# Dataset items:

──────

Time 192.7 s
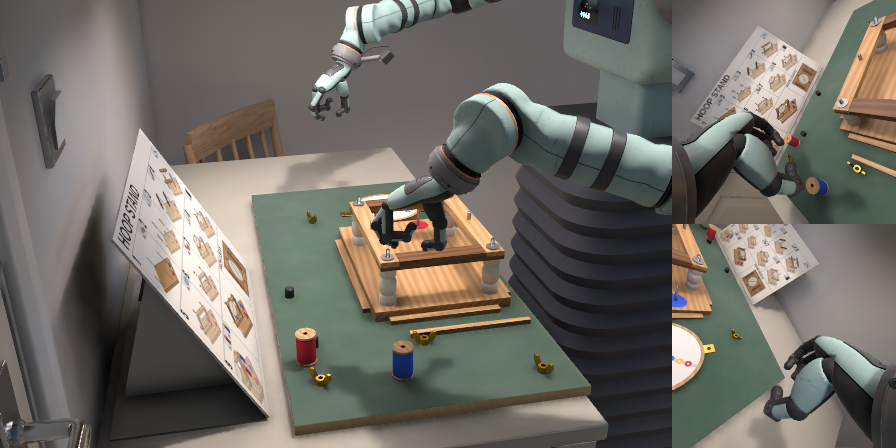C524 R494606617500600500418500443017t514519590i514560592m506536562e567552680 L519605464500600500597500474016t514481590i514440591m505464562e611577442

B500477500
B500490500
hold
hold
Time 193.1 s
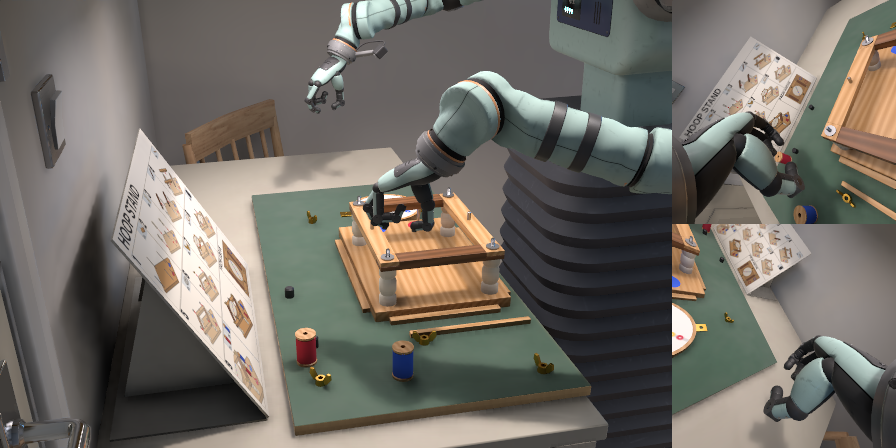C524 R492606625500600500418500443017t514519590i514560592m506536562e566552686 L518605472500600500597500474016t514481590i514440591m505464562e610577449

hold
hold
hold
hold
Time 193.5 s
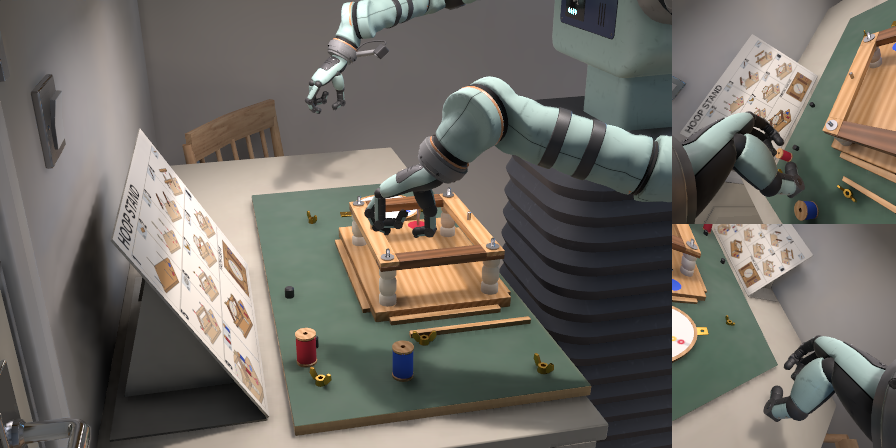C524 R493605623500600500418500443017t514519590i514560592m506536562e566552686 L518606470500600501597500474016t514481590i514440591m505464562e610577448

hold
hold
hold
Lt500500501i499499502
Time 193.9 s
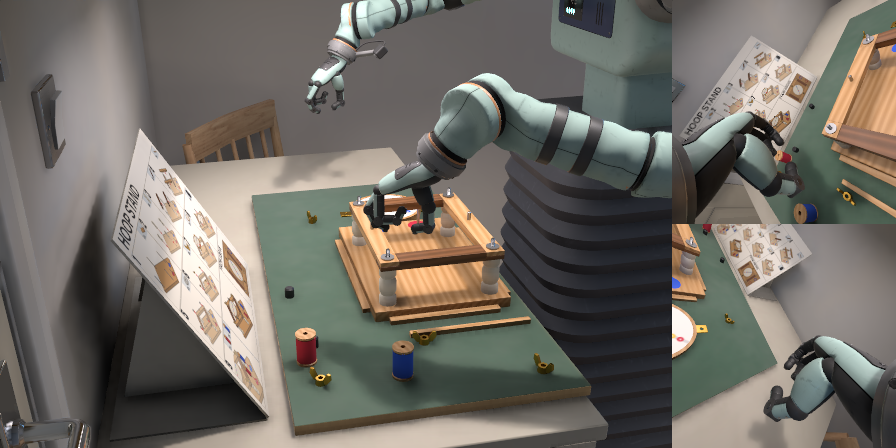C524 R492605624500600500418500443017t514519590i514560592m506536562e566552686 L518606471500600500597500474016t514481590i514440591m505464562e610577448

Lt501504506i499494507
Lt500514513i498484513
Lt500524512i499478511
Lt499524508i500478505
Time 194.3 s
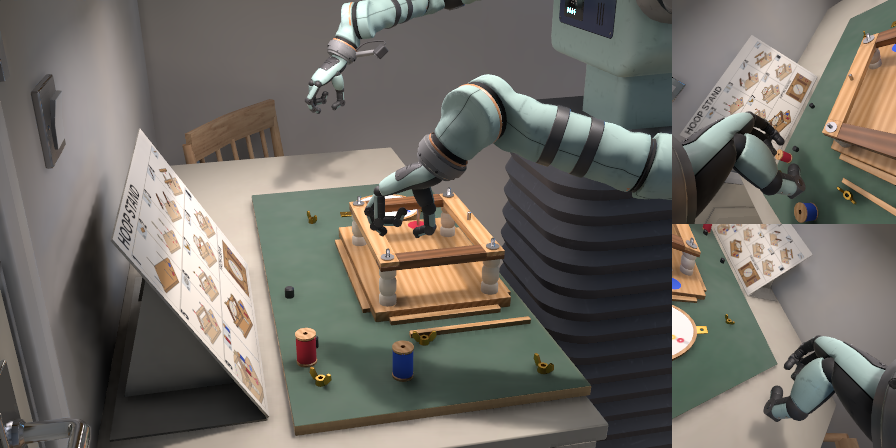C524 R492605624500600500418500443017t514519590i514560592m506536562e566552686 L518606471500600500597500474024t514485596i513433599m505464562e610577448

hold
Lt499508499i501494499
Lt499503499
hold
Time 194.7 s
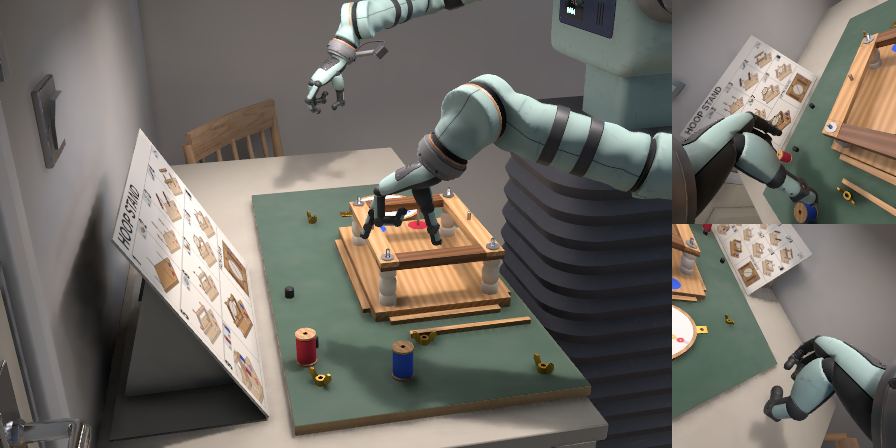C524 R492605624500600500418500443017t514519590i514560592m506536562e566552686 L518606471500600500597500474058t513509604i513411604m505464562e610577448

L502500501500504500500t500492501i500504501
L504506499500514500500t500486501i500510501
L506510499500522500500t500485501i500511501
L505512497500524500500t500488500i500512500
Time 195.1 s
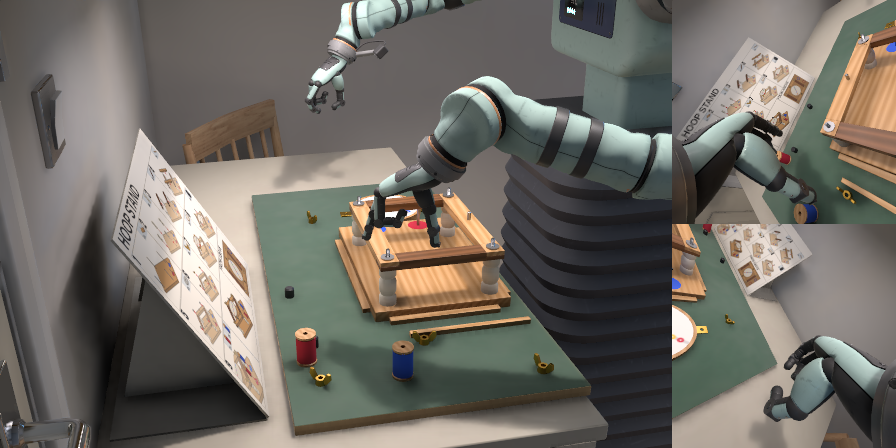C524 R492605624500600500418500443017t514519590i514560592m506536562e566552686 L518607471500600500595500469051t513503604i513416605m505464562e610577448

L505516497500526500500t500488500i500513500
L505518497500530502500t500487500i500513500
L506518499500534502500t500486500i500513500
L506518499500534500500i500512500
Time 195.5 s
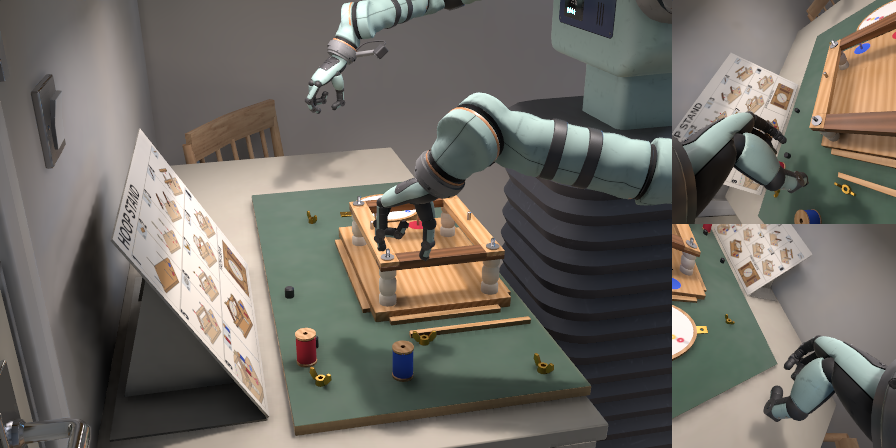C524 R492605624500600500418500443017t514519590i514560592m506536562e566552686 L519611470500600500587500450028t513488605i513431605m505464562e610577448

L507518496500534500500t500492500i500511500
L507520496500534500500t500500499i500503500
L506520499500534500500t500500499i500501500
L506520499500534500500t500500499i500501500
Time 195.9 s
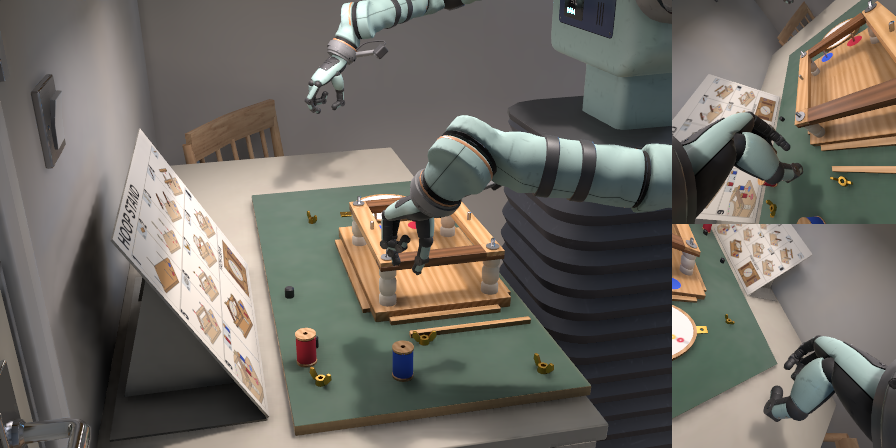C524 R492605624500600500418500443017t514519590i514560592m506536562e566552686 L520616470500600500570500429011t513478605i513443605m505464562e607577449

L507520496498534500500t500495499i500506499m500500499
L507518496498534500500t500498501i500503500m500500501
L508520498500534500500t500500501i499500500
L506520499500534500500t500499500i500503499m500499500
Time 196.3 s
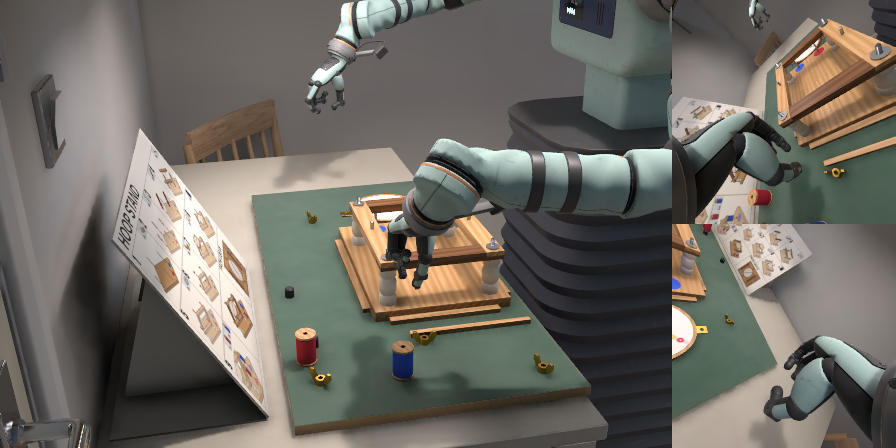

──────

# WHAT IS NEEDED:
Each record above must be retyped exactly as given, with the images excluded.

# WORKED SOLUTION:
Time 192.7 s
C524 R494606617500600500418500443017t514519590i514560592m506536562e567552680 L519605464500600500597500474016t514481590i514440591m505464562e611577442

B500477500
B500490500
hold
hold
Time 193.1 s
C524 R492606625500600500418500443017t514519590i514560592m506536562e566552686 L518605472500600500597500474016t514481590i514440591m505464562e610577449

hold
hold
hold
hold
Time 193.5 s
C524 R493605623500600500418500443017t514519590i514560592m506536562e566552686 L518606470500600501597500474016t514481590i514440591m505464562e610577448

hold
hold
hold
Lt500500501i499499502
Time 193.9 s
C524 R492605624500600500418500443017t514519590i514560592m506536562e566552686 L518606471500600500597500474016t514481590i514440591m505464562e610577448

Lt501504506i499494507
Lt500514513i498484513
Lt500524512i499478511
Lt499524508i500478505
Time 194.3 s
C524 R492605624500600500418500443017t514519590i514560592m506536562e566552686 L518606471500600500597500474024t514485596i513433599m505464562e610577448

hold
Lt499508499i501494499
Lt499503499
hold
Time 194.7 s
C524 R492605624500600500418500443017t514519590i514560592m506536562e566552686 L518606471500600500597500474058t513509604i513411604m505464562e610577448

L502500501500504500500t500492501i500504501
L504506499500514500500t500486501i500510501
L506510499500522500500t500485501i500511501
L505512497500524500500t500488500i500512500
Time 195.1 s
C524 R492605624500600500418500443017t514519590i514560592m506536562e566552686 L518607471500600500595500469051t513503604i513416605m505464562e610577448

L505516497500526500500t500488500i500513500
L505518497500530502500t500487500i500513500
L506518499500534502500t500486500i500513500
L506518499500534500500i500512500
Time 195.5 s
C524 R492605624500600500418500443017t514519590i514560592m506536562e566552686 L519611470500600500587500450028t513488605i513431605m505464562e610577448

L507518496500534500500t500492500i500511500
L507520496500534500500t500500499i500503500
L506520499500534500500t500500499i500501500
L506520499500534500500t500500499i500501500
Time 195.9 s
C524 R492605624500600500418500443017t514519590i514560592m506536562e566552686 L520616470500600500570500429011t513478605i513443605m505464562e607577449

L507520496498534500500t500495499i500506499m500500499
L507518496498534500500t500498501i500503500m500500501
L508520498500534500500t500500501i499500500
L506520499500534500500t500499500i500503499m500499500
Time 196.3 s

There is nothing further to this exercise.